Taking high-strain band sawing further

Once work had started on high strain band sawing, the innovators behind it took it further, developing the famous Letson & Burpee air strain system, featuring a custom-built air cylinder strain mechanism that protects thin kerf blades by its quick response and short damping time.

By Alan Froome

In the first article on high strain band sawing—published in the May issue of Logging & Sawmilling Journal—we looked at how it was developed by a company called Letson & Burpee in Vancouver , BC , in the late 1960s and early 1970s. For 50 or so years before this, bandmill technology had remained static. But a small group of talented people came together to change things in a dramatic way.

In 1970, research scientist Andy Porter started working at L & B as a consultant. Porter had done some earlier work on the stability and stress in band saws while working at the Forest Products Laboratory in Vancouver (Canadian Forestry Service). This research indicated that it was possible to use thinner blades if somewhat higher strain was used. Like Clark , Porter knew that to prevent saw cracks in thinner blades (due to the bending stress as the blades go around the band wheels), you actually have to increase the strain. In order to quantify actual performance numbers, Porter was given the task of testing the L & B weight strain machine and measuring it in comparison to another new L & B design of strain system. This was the first full air system, without weights or knives, and was drawn up by L & B engineer Daniel McGuire. It used Bellofram airbags, one under each upper wheel bearing.
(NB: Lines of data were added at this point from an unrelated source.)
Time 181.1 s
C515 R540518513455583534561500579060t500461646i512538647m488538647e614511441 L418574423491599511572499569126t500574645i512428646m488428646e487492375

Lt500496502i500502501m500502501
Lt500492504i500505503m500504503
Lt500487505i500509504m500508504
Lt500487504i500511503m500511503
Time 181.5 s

The first air strain tests took place in October 1970, on a seven-foot headrig bandmill at the Fort Hill Lumber Co in Grande Ronde , Oregon . The new air strain components were retrofitted to the seven-foot machine just for the duration of the tests. “The filers at the mill liked the new system and didn’t want us to take it away, as sawing accuracy was improved and the saws needed less work,” McGuire recalls. “However they didn’t really trust the strain shown on the gauge; they were used to seeing actual weights.” A patent was granted for the air strain system, based on this design, in the names of Dan McGuire and Ed Allen.

Ed Allen: a natural born engineer, and very much the push behind the design and development of L&B's high-strain bandsaw system.
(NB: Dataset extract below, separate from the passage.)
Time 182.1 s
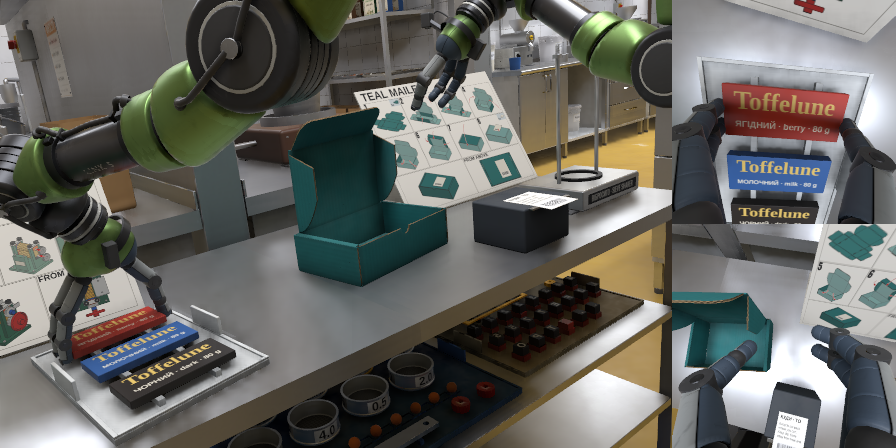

The general manager of L & B was Robert (Bob) Baldrey, who later became company president. He recognized the sales potential and that much of the high-strain, thin-kerf technology Allen and his team were developing needed testing, so Baldrey initiated a series of weekend sawing tests in the Vancouver workshop.

These tests were carried out during December 1970 and January 1971 on a five-foot bandmill. According to Andy Porter’s test reports from that time, sawing accuracy was tested using strain levels of 13,600 lbs and higher with a 19 gauge saw (0.043 inches). It is worth noting thatat the timethis was five times the conventional strain level for a five-foot machine.

The testing was followed by further development of the L & B bandmill design, to fit it with a more refined air strain system that could react even faster. Dan McGuire and Ralph Wijesinghe, who joined the company as a designer in 1969, worked with Ed Allen on these drawings, starting in 1970. This improved final design later became famous as the Letson & Burpee Air Strain system. Basically the system uses a custom-built air cylinder strain mechanism. The mechanism protects the thin kerf blades by its quick response and short damping time, momentarily dropping the strain loading if the blade hits a knot, for example.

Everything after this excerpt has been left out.